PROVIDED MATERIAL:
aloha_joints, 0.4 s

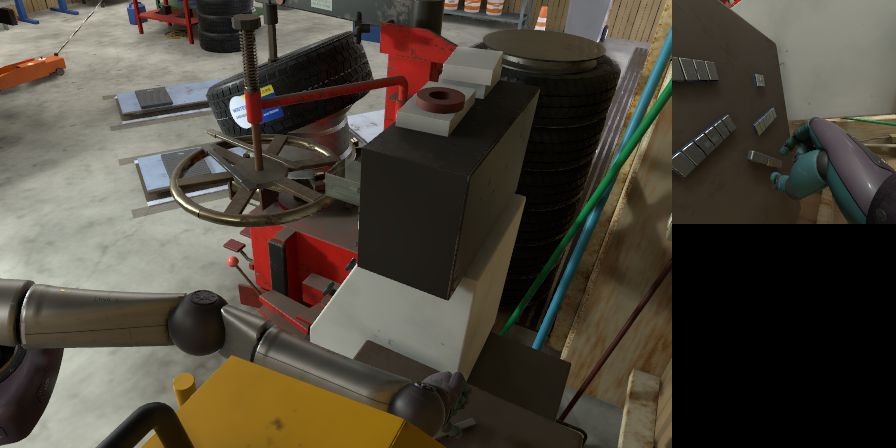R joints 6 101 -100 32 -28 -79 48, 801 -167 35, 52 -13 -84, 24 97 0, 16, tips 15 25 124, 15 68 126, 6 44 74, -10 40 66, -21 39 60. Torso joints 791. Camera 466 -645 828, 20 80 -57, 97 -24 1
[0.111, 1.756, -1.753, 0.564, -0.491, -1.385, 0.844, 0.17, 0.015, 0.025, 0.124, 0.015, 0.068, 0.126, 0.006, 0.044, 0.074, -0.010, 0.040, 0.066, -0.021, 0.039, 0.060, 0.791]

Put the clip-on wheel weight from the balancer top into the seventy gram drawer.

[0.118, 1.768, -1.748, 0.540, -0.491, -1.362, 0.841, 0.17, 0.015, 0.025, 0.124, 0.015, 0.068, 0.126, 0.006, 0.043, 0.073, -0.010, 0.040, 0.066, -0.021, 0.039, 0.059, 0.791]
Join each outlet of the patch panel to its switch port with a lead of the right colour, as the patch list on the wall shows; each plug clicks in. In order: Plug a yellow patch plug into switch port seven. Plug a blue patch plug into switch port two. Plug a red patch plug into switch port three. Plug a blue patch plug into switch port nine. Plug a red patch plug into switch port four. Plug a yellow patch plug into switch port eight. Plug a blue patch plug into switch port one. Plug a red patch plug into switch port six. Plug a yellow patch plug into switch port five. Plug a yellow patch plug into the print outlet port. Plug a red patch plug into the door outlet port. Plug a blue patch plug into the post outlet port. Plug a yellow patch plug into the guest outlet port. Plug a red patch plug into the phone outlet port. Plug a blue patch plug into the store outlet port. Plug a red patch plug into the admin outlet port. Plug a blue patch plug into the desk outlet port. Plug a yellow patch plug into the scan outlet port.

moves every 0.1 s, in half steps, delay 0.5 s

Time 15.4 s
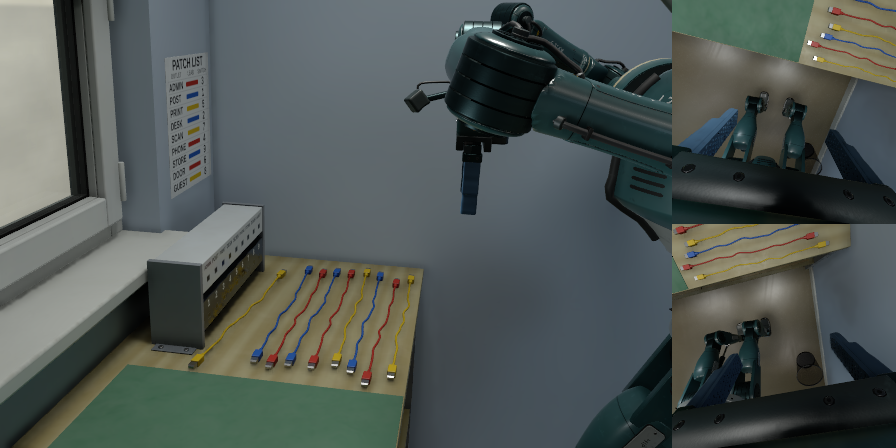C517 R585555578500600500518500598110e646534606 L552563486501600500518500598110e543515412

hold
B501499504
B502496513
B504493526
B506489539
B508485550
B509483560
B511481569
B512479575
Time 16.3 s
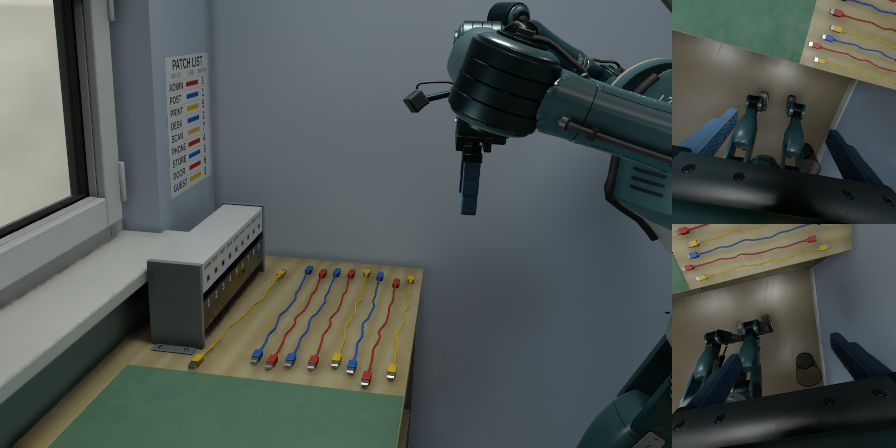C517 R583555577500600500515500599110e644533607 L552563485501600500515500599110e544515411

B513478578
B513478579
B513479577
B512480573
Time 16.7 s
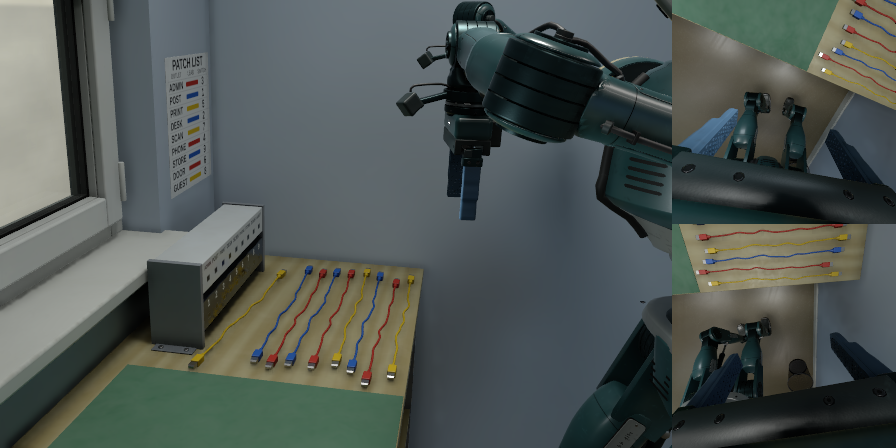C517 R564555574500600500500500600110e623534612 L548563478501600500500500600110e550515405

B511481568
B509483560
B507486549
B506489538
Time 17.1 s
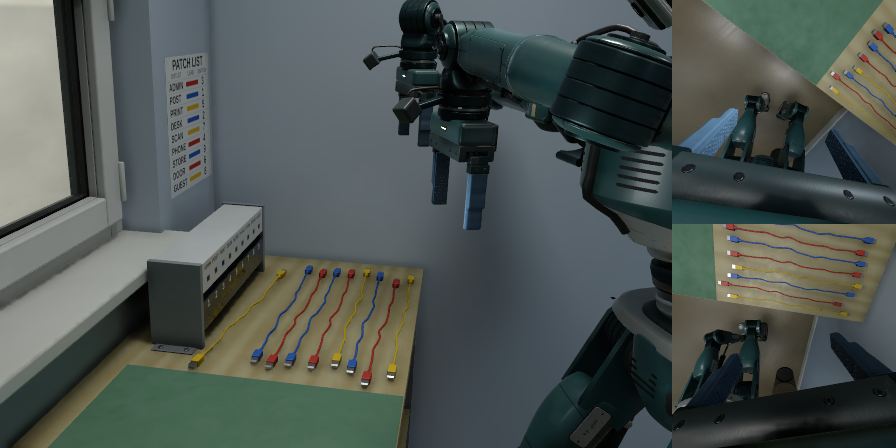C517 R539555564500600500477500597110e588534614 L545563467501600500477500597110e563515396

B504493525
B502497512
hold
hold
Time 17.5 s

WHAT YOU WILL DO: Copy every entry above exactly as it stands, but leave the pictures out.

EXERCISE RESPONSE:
aloha_joints, 0.4 s

R joints 6 101 -100 32 -28 -79 48, 801 -167 35, 52 -13 -84, 24 97 0, 16, tips 15 25 124, 15 68 126, 6 44 74, -10 40 66, -21 39 60. Torso joints 791. Camera 466 -645 828, 20 80 -57, 97 -24 1
[0.111, 1.756, -1.753, 0.564, -0.491, -1.385, 0.844, 0.17, 0.015, 0.025, 0.124, 0.015, 0.068, 0.126, 0.006, 0.044, 0.074, -0.010, 0.040, 0.066, -0.021, 0.039, 0.060, 0.791]

Put the clip-on wheel weight from the balancer top into the seventy gram drawer.

[0.118, 1.768, -1.748, 0.540, -0.491, -1.362, 0.841, 0.17, 0.015, 0.025, 0.124, 0.015, 0.068, 0.126, 0.006, 0.043, 0.073, -0.010, 0.040, 0.066, -0.021, 0.039, 0.059, 0.791]
Join each outlet of the patch panel to its switch port with a lead of the right colour, as the patch list on the wall shows; each plug clicks in. In order: Plug a yellow patch plug into switch port seven. Plug a blue patch plug into switch port two. Plug a red patch plug into switch port three. Plug a blue patch plug into switch port nine. Plug a red patch plug into switch port four. Plug a yellow patch plug into switch port eight. Plug a blue patch plug into switch port one. Plug a red patch plug into switch port six. Plug a yellow patch plug into switch port five. Plug a yellow patch plug into the print outlet port. Plug a red patch plug into the door outlet port. Plug a blue patch plug into the post outlet port. Plug a yellow patch plug into the guest outlet port. Plug a red patch plug into the phone outlet port. Plug a blue patch plug into the store outlet port. Plug a red patch plug into the admin outlet port. Plug a blue patch plug into the desk outlet port. Plug a yellow patch plug into the scan outlet port.

moves every 0.1 s, in half steps, delay 0.5 s

Time 15.4 s
C517 R585555578500600500518500598110e646534606 L552563486501600500518500598110e543515412

hold
B501499504
B502496513
B504493526
B506489539
B508485550
B509483560
B511481569
B512479575
Time 16.3 s
C517 R583555577500600500515500599110e644533607 L552563485501600500515500599110e544515411

B513478578
B513478579
B513479577
B512480573
Time 16.7 s
C517 R564555574500600500500500600110e623534612 L548563478501600500500500600110e550515405

B511481568
B509483560
B507486549
B506489538
Time 17.1 s
C517 R539555564500600500477500597110e588534614 L545563467501600500477500597110e563515396

B504493525
B502497512
hold
hold
Time 17.5 s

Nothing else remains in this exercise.